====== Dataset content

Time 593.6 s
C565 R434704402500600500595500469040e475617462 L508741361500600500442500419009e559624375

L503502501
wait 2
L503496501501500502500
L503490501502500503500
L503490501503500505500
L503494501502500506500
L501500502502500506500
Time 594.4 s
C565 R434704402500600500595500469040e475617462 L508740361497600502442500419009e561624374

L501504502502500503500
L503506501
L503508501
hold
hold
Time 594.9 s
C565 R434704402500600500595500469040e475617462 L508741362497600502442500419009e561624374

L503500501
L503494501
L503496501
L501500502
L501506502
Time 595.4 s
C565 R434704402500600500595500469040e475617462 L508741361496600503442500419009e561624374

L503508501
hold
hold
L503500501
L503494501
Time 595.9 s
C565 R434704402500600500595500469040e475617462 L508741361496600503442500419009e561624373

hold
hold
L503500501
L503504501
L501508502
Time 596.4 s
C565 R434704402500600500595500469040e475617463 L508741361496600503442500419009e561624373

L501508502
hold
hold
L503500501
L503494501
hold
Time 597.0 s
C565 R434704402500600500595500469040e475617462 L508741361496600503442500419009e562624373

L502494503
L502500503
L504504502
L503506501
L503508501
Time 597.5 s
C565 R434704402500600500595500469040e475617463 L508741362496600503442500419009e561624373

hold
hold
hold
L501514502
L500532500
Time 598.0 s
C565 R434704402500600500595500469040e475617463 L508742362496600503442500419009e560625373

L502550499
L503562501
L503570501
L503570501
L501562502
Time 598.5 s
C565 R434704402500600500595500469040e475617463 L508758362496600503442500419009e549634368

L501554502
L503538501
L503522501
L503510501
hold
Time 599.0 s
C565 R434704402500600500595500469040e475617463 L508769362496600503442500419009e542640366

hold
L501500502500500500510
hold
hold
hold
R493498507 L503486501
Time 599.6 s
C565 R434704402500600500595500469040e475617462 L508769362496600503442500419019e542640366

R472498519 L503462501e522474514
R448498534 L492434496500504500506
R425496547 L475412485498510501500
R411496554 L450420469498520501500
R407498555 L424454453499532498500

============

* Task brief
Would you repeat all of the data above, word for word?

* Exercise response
Time 593.6 s
C565 R434704402500600500595500469040e475617462 L508741361500600500442500419009e559624375

L503502501
wait 2
L503496501501500502500
L503490501502500503500
L503490501503500505500
L503494501502500506500
L501500502502500506500
Time 594.4 s
C565 R434704402500600500595500469040e475617462 L508740361497600502442500419009e561624374

L501504502502500503500
L503506501
L503508501
hold
hold
Time 594.9 s
C565 R434704402500600500595500469040e475617462 L508741362497600502442500419009e561624374

L503500501
L503494501
L503496501
L501500502
L501506502
Time 595.4 s
C565 R434704402500600500595500469040e475617462 L508741361496600503442500419009e561624374

L503508501
hold
hold
L503500501
L503494501
Time 595.9 s
C565 R434704402500600500595500469040e475617462 L508741361496600503442500419009e561624373

hold
hold
L503500501
L503504501
L501508502
Time 596.4 s
C565 R434704402500600500595500469040e475617463 L508741361496600503442500419009e561624373

L501508502
hold
hold
L503500501
L503494501
hold
Time 597.0 s
C565 R434704402500600500595500469040e475617462 L508741361496600503442500419009e562624373

L502494503
L502500503
L504504502
L503506501
L503508501
Time 597.5 s
C565 R434704402500600500595500469040e475617463 L508741362496600503442500419009e561624373

hold
hold
hold
L501514502
L500532500
Time 598.0 s
C565 R434704402500600500595500469040e475617463 L508742362496600503442500419009e560625373

L502550499
L503562501
L503570501
L503570501
L501562502
Time 598.5 s
C565 R434704402500600500595500469040e475617463 L508758362496600503442500419009e549634368

L501554502
L503538501
L503522501
L503510501
hold
Time 599.0 s
C565 R434704402500600500595500469040e475617463 L508769362496600503442500419009e542640366

hold
L501500502500500500510
hold
hold
hold
R493498507 L503486501
Time 599.6 s
C565 R434704402500600500595500469040e475617462 L508769362496600503442500419019e542640366

R472498519 L503462501e522474514
R448498534 L492434496500504500506
R425496547 L475412485498510501500
R411496554 L450420469498520501500
R407498555 L424454453499532498500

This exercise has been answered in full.